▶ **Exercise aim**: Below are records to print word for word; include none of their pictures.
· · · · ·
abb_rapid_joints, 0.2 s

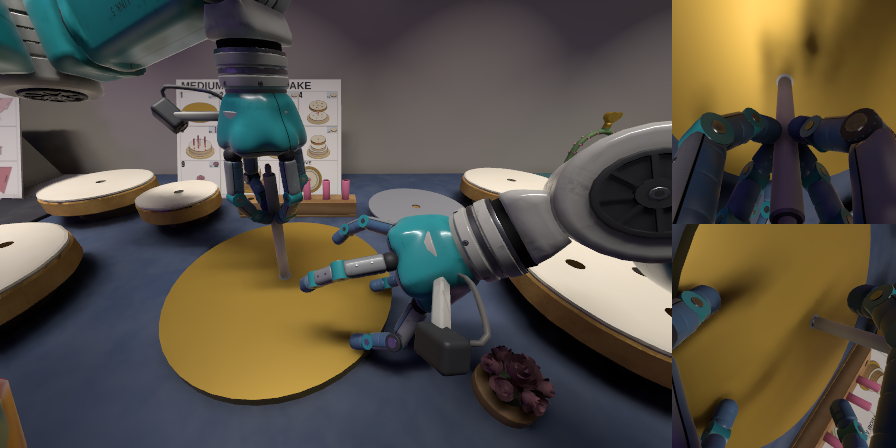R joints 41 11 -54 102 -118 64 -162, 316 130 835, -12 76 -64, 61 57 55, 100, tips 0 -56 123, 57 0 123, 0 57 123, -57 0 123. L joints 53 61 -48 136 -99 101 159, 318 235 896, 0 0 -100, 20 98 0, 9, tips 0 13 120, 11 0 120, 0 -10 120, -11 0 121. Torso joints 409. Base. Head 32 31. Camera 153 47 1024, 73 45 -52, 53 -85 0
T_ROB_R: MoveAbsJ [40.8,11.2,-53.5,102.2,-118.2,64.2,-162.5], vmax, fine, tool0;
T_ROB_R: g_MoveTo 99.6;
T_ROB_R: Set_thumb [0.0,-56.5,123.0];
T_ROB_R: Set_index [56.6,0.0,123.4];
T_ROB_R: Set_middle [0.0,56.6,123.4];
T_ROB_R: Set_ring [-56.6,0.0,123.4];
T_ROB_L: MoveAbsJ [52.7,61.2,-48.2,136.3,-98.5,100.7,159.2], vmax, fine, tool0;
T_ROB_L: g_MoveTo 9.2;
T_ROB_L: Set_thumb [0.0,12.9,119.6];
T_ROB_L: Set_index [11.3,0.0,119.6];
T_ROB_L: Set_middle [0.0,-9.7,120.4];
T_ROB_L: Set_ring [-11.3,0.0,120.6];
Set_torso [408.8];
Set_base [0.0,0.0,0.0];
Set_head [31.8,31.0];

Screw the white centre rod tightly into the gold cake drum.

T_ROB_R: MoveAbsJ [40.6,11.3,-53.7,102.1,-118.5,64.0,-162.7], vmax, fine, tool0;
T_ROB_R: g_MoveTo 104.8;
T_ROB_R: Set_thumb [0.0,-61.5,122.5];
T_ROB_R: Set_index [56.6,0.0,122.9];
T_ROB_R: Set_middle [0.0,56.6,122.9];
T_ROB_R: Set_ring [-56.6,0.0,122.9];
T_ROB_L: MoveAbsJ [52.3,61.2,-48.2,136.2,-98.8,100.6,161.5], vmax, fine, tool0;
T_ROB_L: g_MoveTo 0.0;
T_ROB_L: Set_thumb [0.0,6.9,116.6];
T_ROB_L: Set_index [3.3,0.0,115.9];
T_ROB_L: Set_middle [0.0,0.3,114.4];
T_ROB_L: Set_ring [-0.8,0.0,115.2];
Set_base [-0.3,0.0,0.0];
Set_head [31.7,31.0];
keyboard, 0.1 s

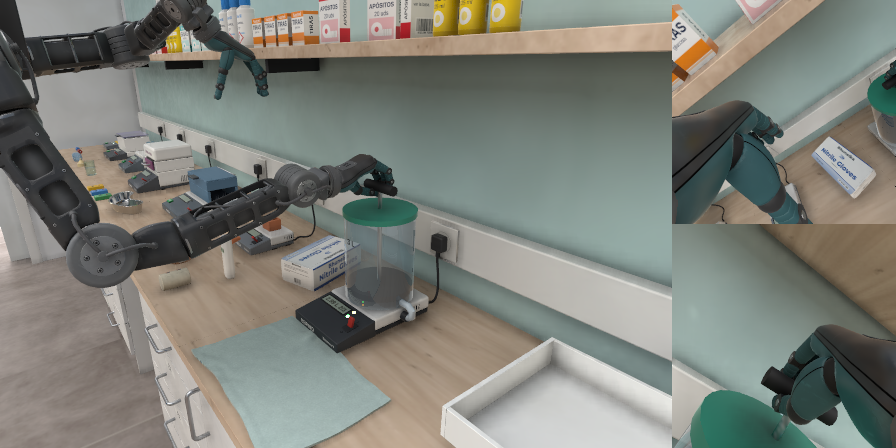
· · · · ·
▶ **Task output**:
abb_rapid_joints, 0.2 s

R joints 41 11 -54 102 -118 64 -162, 316 130 835, -12 76 -64, 61 57 55, 100, tips 0 -56 123, 57 0 123, 0 57 123, -57 0 123. L joints 53 61 -48 136 -99 101 159, 318 235 896, 0 0 -100, 20 98 0, 9, tips 0 13 120, 11 0 120, 0 -10 120, -11 0 121. Torso joints 409. Base. Head 32 31. Camera 153 47 1024, 73 45 -52, 53 -85 0
T_ROB_R: MoveAbsJ [40.8,11.2,-53.5,102.2,-118.2,64.2,-162.5], vmax, fine, tool0;
T_ROB_R: g_MoveTo 99.6;
T_ROB_R: Set_thumb [0.0,-56.5,123.0];
T_ROB_R: Set_index [56.6,0.0,123.4];
T_ROB_R: Set_middle [0.0,56.6,123.4];
T_ROB_R: Set_ring [-56.6,0.0,123.4];
T_ROB_L: MoveAbsJ [52.7,61.2,-48.2,136.3,-98.5,100.7,159.2], vmax, fine, tool0;
T_ROB_L: g_MoveTo 9.2;
T_ROB_L: Set_thumb [0.0,12.9,119.6];
T_ROB_L: Set_index [11.3,0.0,119.6];
T_ROB_L: Set_middle [0.0,-9.7,120.4];
T_ROB_L: Set_ring [-11.3,0.0,120.6];
Set_torso [408.8];
Set_base [0.0,0.0,0.0];
Set_head [31.8,31.0];

Screw the white centre rod tightly into the gold cake drum.

T_ROB_R: MoveAbsJ [40.6,11.3,-53.7,102.1,-118.5,64.0,-162.7], vmax, fine, tool0;
T_ROB_R: g_MoveTo 104.8;
T_ROB_R: Set_thumb [0.0,-61.5,122.5];
T_ROB_R: Set_index [56.6,0.0,122.9];
T_ROB_R: Set_middle [0.0,56.6,122.9];
T_ROB_R: Set_ring [-56.6,0.0,122.9];
T_ROB_L: MoveAbsJ [52.3,61.2,-48.2,136.2,-98.8,100.6,161.5], vmax, fine, tool0;
T_ROB_L: g_MoveTo 0.0;
T_ROB_L: Set_thumb [0.0,6.9,116.6];
T_ROB_L: Set_index [3.3,0.0,115.9];
T_ROB_L: Set_middle [0.0,0.3,114.4];
T_ROB_L: Set_ring [-0.8,0.0,115.2];
Set_base [-0.3,0.0,0.0];
Set_head [31.7,31.0];
keyboard, 0.1 s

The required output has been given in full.